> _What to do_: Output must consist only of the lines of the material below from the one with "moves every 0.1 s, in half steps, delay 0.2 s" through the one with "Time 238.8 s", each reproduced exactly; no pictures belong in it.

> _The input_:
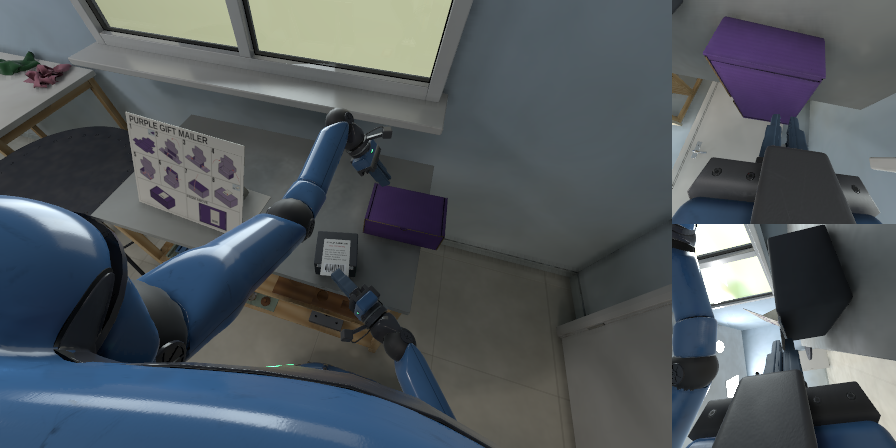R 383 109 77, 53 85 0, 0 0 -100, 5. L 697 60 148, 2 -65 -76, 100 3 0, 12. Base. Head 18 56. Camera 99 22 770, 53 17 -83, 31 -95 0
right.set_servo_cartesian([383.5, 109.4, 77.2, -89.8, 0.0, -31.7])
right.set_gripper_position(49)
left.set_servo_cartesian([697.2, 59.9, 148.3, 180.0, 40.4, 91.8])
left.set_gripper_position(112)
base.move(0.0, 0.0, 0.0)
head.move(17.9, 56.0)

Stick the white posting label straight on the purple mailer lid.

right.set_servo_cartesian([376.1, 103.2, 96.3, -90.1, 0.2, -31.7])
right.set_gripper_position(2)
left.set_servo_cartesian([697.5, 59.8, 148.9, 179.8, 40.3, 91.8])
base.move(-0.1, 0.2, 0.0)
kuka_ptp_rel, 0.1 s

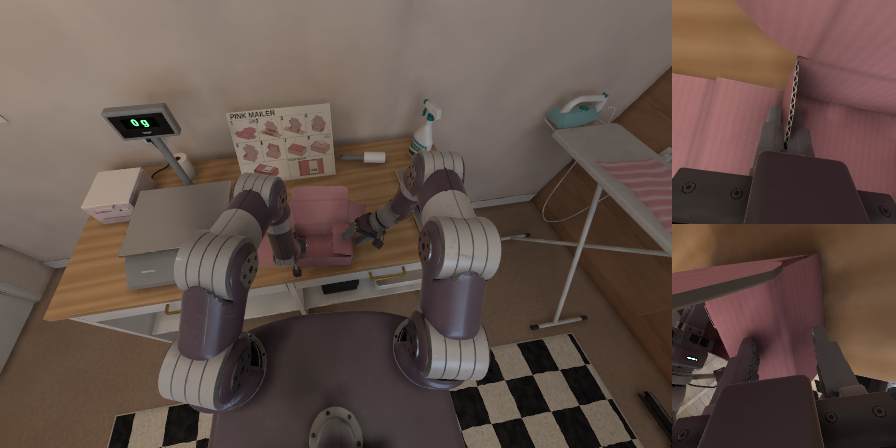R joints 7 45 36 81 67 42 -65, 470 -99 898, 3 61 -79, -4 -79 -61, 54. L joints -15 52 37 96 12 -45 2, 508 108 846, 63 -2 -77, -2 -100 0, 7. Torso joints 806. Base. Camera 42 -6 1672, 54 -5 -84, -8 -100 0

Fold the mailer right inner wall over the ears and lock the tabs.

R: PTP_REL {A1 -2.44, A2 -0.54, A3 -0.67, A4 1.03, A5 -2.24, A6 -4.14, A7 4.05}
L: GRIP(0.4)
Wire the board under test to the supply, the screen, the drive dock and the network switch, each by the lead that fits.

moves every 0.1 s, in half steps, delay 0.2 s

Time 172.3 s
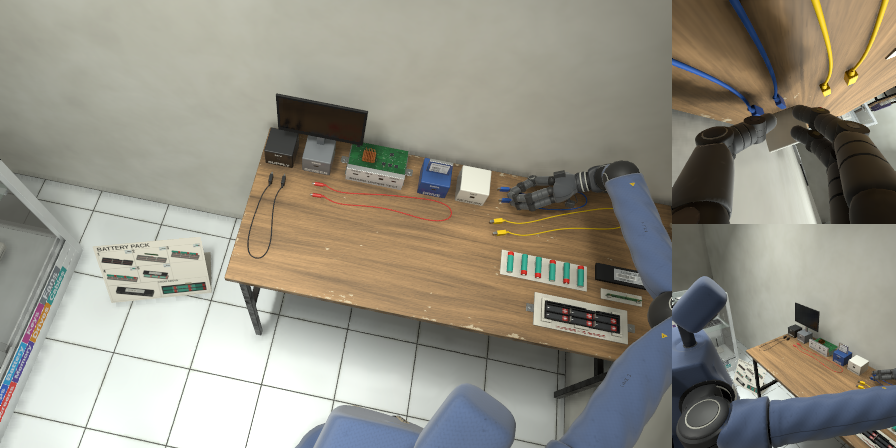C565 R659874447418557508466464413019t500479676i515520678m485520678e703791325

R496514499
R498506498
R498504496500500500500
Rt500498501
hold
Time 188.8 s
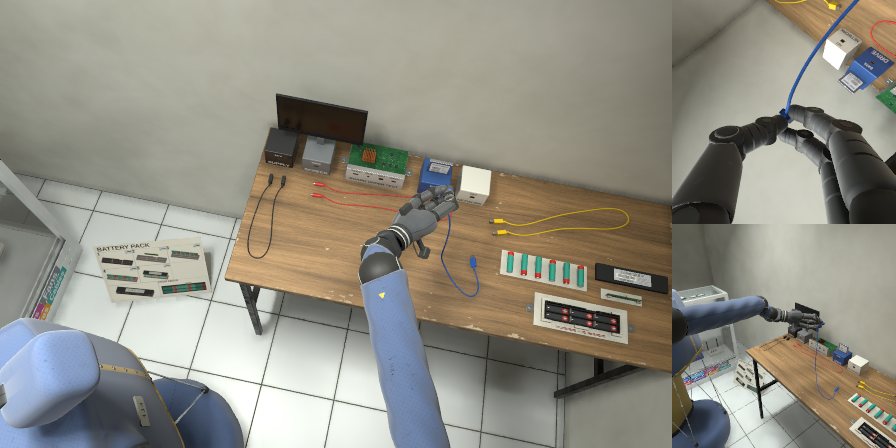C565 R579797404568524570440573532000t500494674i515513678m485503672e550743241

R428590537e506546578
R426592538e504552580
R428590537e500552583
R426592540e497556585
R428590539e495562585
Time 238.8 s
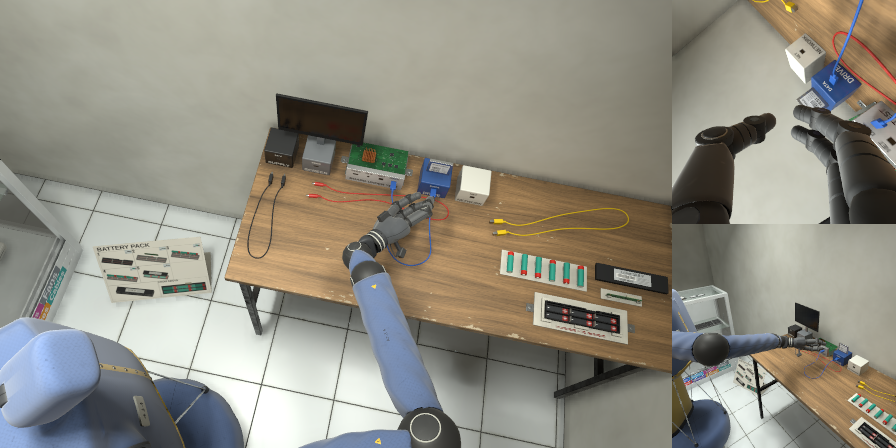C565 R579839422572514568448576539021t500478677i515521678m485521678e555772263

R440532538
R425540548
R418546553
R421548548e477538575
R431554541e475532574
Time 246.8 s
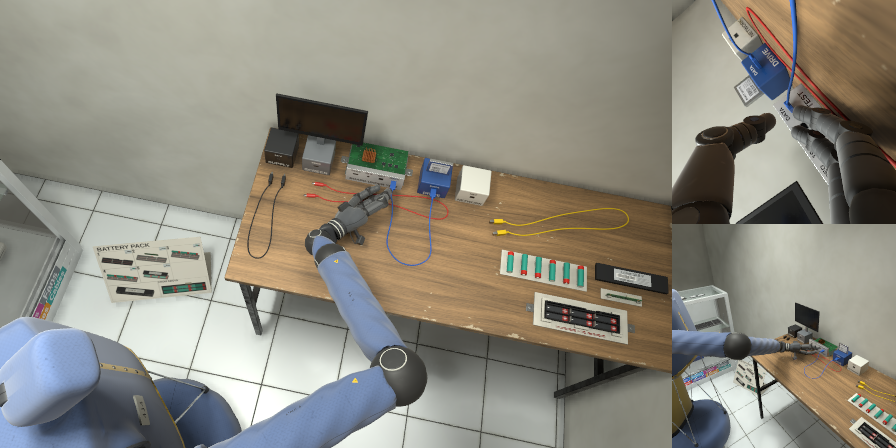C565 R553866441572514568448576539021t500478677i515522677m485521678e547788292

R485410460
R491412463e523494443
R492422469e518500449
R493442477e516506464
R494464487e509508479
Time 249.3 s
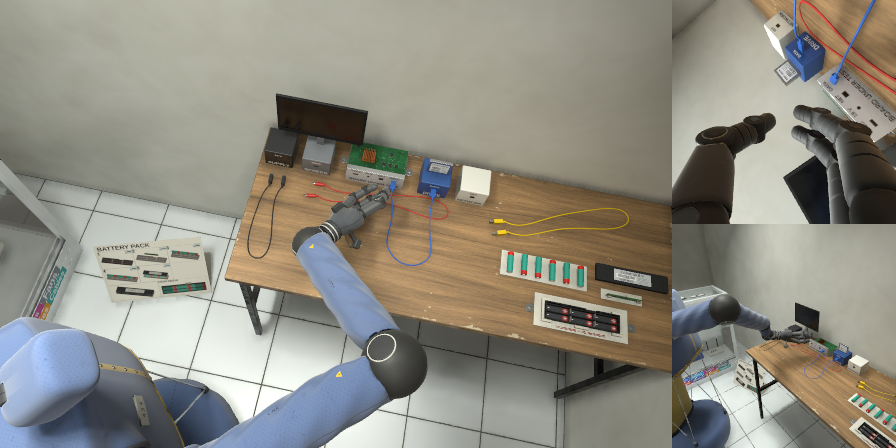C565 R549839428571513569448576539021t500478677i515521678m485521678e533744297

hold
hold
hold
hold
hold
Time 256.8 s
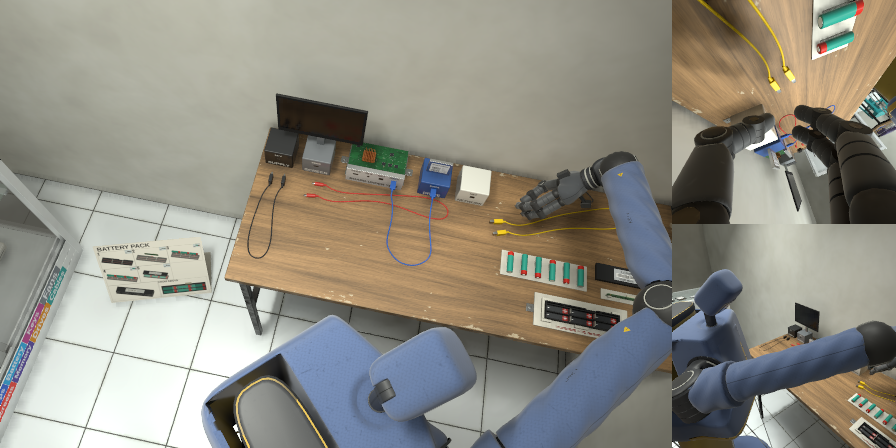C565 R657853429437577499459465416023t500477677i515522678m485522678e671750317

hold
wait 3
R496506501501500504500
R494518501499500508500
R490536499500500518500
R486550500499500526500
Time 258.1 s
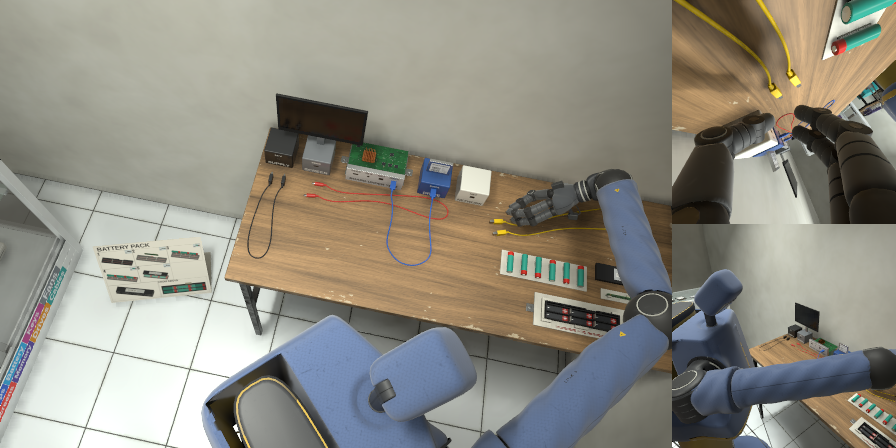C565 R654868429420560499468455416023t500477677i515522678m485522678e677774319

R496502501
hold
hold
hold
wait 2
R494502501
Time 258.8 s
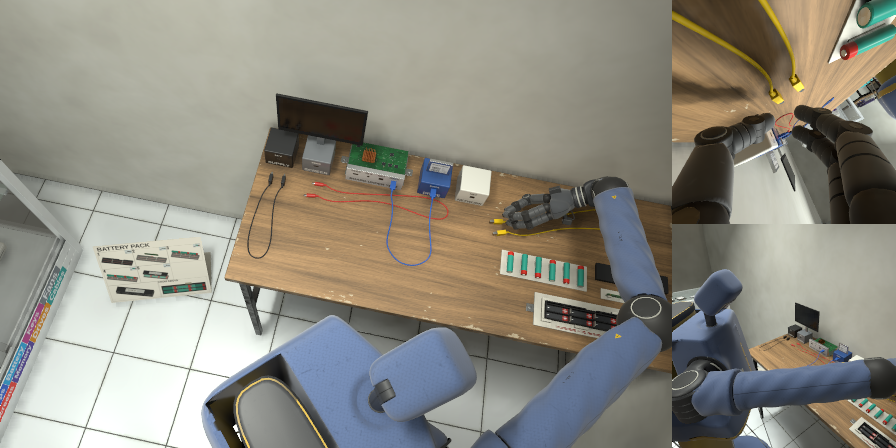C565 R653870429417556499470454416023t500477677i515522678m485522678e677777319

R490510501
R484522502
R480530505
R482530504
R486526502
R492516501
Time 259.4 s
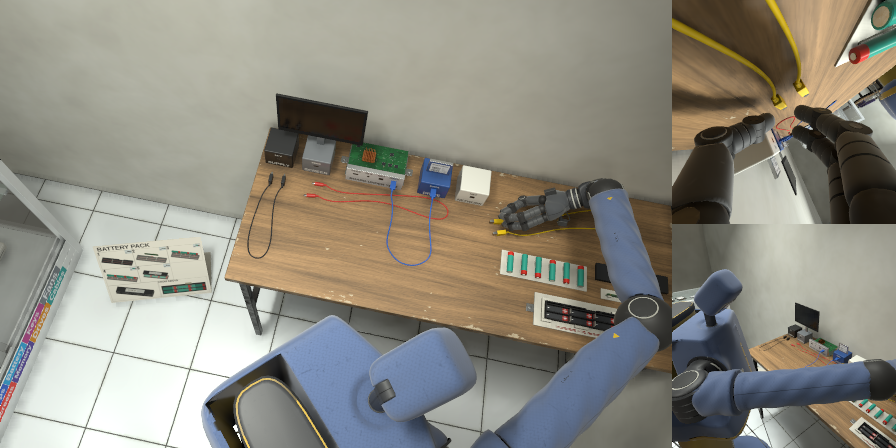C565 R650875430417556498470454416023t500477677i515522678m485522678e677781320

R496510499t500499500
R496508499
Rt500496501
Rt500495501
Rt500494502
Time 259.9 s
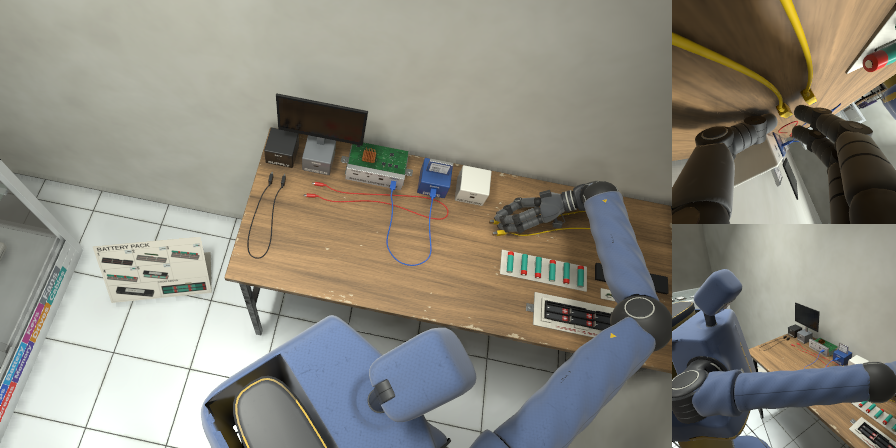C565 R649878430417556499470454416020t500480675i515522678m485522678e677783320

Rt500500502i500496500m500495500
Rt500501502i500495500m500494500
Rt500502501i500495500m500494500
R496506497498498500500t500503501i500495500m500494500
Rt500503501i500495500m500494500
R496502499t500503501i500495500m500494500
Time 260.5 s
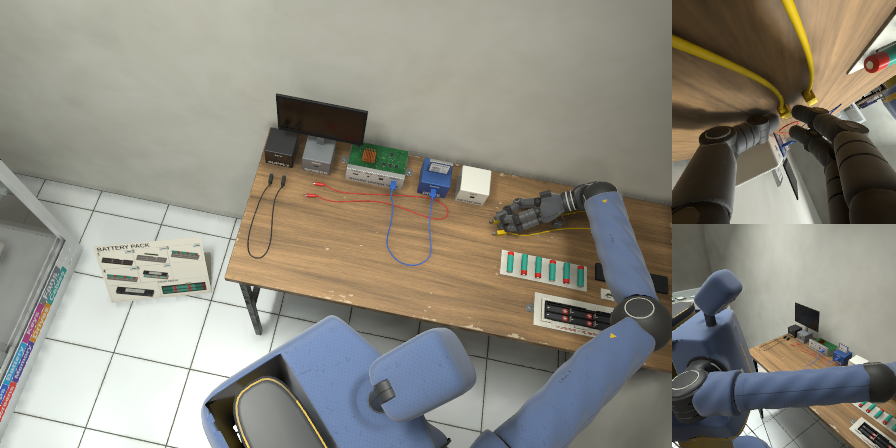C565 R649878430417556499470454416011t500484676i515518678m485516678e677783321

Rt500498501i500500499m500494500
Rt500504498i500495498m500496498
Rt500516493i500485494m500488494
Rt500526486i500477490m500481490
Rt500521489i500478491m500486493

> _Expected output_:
moves every 0.1 s, in half steps, delay 0.2 s

Time 172.3 s
C565 R659874447418557508466464413019t500479676i515520678m485520678e703791325

R496514499
R498506498
R498504496500500500500
Rt500498501
hold
Time 188.8 s
C565 R579797404568524570440573532000t500494674i515513678m485503672e550743241

R428590537e506546578
R426592538e504552580
R428590537e500552583
R426592540e497556585
R428590539e495562585
Time 238.8 s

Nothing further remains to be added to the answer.